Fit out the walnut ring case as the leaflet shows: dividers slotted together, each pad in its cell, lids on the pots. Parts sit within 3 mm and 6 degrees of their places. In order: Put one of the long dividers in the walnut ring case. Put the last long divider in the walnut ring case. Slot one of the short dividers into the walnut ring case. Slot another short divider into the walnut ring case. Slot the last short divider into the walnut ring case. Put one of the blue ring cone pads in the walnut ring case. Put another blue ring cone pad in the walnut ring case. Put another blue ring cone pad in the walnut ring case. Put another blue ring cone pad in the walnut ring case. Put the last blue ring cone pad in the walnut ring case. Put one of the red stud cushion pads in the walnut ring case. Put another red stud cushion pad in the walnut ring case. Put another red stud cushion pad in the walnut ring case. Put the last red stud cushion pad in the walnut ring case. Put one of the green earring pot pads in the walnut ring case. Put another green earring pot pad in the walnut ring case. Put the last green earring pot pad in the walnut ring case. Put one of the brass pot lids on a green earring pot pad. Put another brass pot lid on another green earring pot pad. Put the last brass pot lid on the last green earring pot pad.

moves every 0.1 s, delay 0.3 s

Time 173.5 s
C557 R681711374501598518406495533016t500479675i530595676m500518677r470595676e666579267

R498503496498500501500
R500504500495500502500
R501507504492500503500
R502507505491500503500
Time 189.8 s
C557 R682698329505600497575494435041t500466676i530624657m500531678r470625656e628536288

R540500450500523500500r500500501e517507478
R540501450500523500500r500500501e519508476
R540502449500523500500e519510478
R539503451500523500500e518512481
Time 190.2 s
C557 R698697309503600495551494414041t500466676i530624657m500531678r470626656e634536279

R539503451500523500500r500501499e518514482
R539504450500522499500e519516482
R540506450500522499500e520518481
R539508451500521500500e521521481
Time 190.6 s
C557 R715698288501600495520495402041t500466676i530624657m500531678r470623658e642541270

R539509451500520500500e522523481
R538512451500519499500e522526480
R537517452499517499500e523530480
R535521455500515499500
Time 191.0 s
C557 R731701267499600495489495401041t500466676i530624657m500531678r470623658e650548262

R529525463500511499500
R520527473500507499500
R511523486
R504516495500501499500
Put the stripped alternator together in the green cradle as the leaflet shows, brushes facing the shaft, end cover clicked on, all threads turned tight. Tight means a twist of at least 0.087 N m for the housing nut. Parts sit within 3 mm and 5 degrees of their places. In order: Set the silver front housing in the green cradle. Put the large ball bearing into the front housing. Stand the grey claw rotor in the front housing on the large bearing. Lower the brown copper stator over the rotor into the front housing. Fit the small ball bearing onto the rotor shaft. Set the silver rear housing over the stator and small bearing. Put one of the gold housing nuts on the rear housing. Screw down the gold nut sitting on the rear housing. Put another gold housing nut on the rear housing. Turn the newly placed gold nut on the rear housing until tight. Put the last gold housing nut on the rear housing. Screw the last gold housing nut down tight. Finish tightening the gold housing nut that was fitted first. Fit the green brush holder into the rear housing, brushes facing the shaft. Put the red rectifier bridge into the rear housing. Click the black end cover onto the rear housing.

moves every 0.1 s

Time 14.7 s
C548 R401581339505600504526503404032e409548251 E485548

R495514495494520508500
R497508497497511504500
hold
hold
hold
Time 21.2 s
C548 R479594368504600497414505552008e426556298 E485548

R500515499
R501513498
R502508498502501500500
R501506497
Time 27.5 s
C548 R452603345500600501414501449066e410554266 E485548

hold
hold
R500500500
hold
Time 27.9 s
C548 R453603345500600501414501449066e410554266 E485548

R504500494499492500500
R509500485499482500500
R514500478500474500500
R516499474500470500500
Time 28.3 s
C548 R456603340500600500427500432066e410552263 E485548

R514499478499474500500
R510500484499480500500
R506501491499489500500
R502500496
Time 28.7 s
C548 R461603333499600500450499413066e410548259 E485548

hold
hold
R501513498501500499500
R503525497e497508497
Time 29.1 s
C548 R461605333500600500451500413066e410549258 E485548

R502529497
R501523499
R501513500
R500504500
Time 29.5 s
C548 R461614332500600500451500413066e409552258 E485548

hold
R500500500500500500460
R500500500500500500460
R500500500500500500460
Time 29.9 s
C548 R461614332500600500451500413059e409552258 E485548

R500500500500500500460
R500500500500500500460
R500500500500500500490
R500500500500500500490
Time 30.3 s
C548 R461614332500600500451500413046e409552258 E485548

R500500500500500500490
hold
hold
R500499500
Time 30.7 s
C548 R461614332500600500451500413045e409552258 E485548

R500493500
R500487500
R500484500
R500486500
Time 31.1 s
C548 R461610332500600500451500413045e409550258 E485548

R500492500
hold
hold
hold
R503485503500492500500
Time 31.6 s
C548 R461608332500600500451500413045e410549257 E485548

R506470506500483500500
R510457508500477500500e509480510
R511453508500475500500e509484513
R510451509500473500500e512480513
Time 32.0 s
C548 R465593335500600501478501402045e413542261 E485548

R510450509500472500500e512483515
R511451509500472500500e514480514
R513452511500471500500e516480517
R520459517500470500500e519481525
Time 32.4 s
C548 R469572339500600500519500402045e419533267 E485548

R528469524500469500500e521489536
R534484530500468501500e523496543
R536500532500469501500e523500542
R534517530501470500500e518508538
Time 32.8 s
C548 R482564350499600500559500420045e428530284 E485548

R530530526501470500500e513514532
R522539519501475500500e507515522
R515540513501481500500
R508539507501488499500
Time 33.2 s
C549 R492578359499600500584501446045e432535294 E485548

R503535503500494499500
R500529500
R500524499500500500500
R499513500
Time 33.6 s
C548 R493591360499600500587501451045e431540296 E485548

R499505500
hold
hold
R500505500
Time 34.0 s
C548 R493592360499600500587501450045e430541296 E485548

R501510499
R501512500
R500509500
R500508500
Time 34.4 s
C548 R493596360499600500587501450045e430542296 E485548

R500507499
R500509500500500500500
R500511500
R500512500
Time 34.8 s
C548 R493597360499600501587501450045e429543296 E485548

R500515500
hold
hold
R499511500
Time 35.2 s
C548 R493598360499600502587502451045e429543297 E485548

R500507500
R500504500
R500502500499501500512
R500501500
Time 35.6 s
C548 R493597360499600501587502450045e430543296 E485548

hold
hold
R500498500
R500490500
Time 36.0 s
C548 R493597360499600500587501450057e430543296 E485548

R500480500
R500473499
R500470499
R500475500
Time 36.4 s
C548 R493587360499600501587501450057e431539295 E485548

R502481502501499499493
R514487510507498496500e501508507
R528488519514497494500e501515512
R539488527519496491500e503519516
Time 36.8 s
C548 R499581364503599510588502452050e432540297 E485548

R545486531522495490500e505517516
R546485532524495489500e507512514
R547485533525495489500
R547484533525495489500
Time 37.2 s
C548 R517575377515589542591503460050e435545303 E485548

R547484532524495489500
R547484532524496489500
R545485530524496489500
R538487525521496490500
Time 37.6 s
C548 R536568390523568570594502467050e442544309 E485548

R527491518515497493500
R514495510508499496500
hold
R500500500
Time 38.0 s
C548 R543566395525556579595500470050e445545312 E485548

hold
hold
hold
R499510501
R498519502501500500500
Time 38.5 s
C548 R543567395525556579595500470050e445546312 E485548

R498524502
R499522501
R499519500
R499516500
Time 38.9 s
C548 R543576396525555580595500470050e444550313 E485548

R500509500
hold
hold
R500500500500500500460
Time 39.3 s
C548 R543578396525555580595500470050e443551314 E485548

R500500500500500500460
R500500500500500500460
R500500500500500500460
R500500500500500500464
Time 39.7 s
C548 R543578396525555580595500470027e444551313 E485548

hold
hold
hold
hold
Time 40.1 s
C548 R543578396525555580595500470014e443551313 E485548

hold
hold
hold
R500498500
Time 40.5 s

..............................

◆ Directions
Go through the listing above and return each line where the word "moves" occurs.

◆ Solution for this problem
moves every 0.1 s, delay 0.3 s
moves every 0.1 s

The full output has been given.